While I’d love for this argument to hold (because I’m, frankly, a luddite), it overlooks one critical factor: pricing.
Google controls auction pricing through reserve prices, ad rank, and quality score.
So what happens when different match types compete for the same query?
How does Google “reward quality”?
Let’s look at the data.
The CPC gap between match types
Across my dataset of 7,000+ advertisers’ generic search campaigns, CPCs have climbed steadily over the past five years.

But once Google began actively promoting broad match (a bit before the 2023 blog post), phrase match costs started rising disproportionately faster.
Between June 2023 and June 2025, broad match CPCs rose 29%, while phrase match surged 43%. Advertisers relying on phrase are clearly overpaying for the same queries.
One might argue that exact match is the cheapest, and you could offset costs by building large keyword lists.
But with the release of LSV (low search volume) status, that’s no longer realistic.

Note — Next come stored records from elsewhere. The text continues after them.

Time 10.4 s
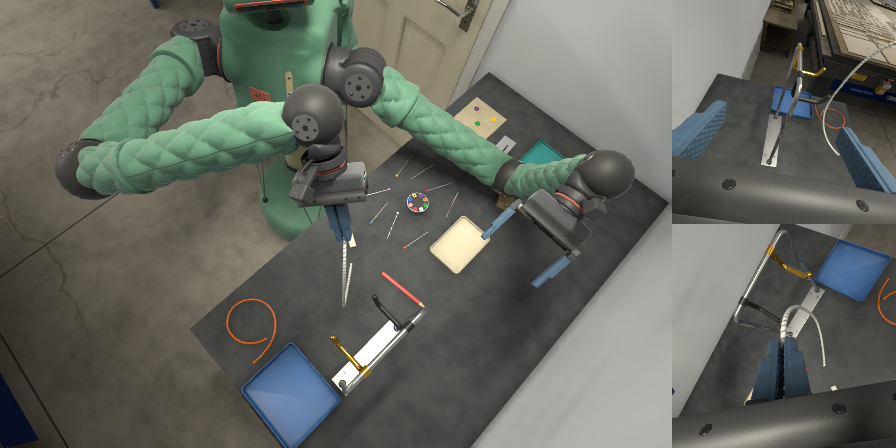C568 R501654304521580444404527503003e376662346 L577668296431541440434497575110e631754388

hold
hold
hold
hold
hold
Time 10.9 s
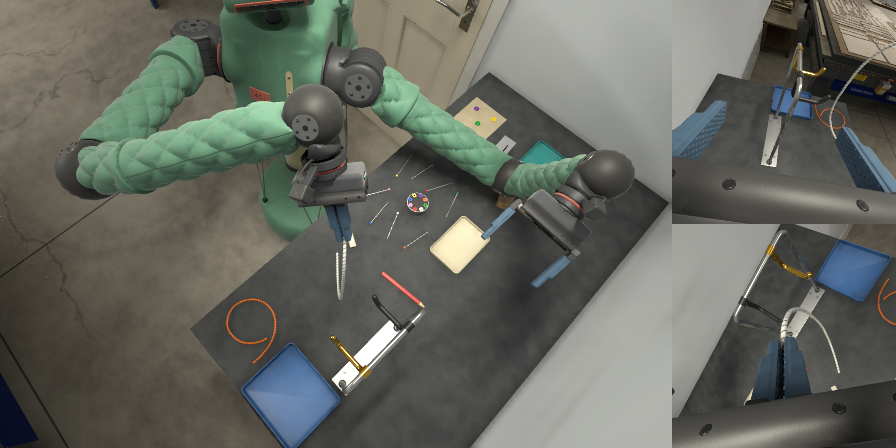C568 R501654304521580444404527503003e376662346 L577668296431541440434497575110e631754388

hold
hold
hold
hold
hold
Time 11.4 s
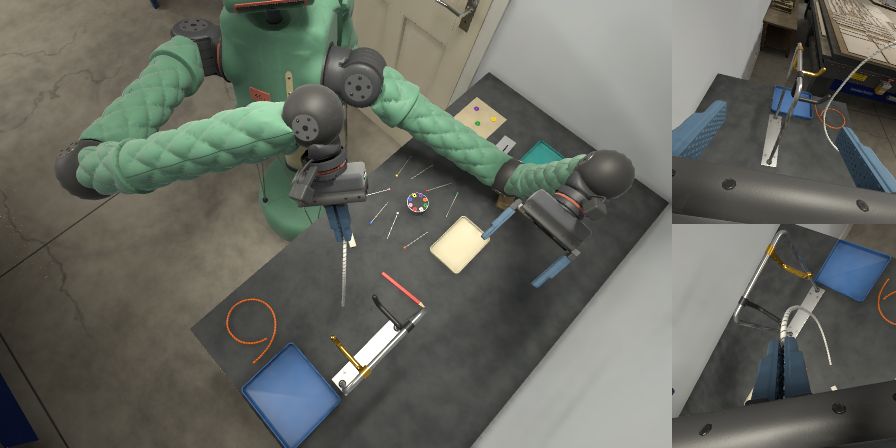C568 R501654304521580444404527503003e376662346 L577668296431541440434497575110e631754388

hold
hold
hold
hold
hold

This likely isn’t groundbreaking for ecommerce advertisers – broad match adoption there is probably 80–90%.
The real question, given the price dynamics, is whether phrase match should be paused entirely.
Maybe. And it gets worse for phrase match.
Phrase match has also declined in quality.
Close match variants now allow phrase and exact to behave as broadly as broad match, without the AI that helps filter for relevance.
In most accounts, we’re seeing significant increases in close match traffic and corresponding drops in ROAS.

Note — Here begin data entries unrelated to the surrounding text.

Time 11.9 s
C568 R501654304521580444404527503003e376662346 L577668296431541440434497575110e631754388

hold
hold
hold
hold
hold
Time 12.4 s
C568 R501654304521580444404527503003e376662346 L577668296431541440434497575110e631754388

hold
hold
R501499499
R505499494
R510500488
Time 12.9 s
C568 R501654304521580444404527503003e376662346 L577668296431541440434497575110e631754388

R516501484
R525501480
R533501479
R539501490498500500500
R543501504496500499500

This indicates that pausing phrase match could be beneficial.
The volume currently captured by phrase might have inflated CPCs and lower relevancy than broad match counterparts with 100% query eligibility overlap.
Zooming into one ecommerce account’s generic campaigns, their broad match CPCs were consistently cheaper:

We pivoted to broad-only, as seen in this share of clicks by match type graph:

After the switch, ROAS improved by 13% at similar volume.
While it did increase irrelevant queries and required more negative sculpting, the overall outcome was favorable.
A bonus: this shift also prepares the account for changes to the Google SERP.
As AI Overviews gain traction, broad match will likely be key to winning those placements.
Considerations for lead gen advertisers
The benefits of broad match are clear for ecommerce advertisers, who can feed frequent, high-quality revenue signals to Google’s algorithm.
But for lead gen, relevancy is a much bigger concern.
Even with pricing advantages, many find broad match – and tools like AI Max for Search or PMax – produce too many low-relevance queries.
That’s why Enhanced Conversions for Leads (EC4L) is essential.
It gives the algorithm better quality signals to help broad match identify valuable users, not just anyone who fills out a form or makes a phone call.
Even if you don’t meet Google’s recommended 30 paid customers per 30 days, EC4L can be supplemented with other quality signals, like qualified phone calls tracked via platforms like CallRail.
EC4L lets Google match signed-in users who engage with ads to conversions on your site. Their purchase data is then fed back into the algorithm.

For more complex sales pipelines, you can add intermediary steps to boost signal volume, like this advertiser:

I recently onboarded a lead gen client where we implemented EC4L, switched from phrase to broad match, and enabled value-based bidding. The impact was meaningful.

While cost per conversion rose sharply, those conversions represented actual purchases – not just leads – leading to higher revenue and improved ROAS from generic campaigns.
Dig deeper: 5 ways to improve PPC lead quality
Is it time to pause phrase match?
Many in the Google Ads ecosystem like to joke that keywords will eventually be replaced by themes or some new AI-driven solution.
While that future isn’t here yet, broad match is a clear step in that direction.
One broad match keyword can now do the work of 10 phrase match terms.
Given broad match’s preferential CPCs and phrase match’s rising costs and deteriorating quality, it may be time to accept that phrase is losing ground, for good.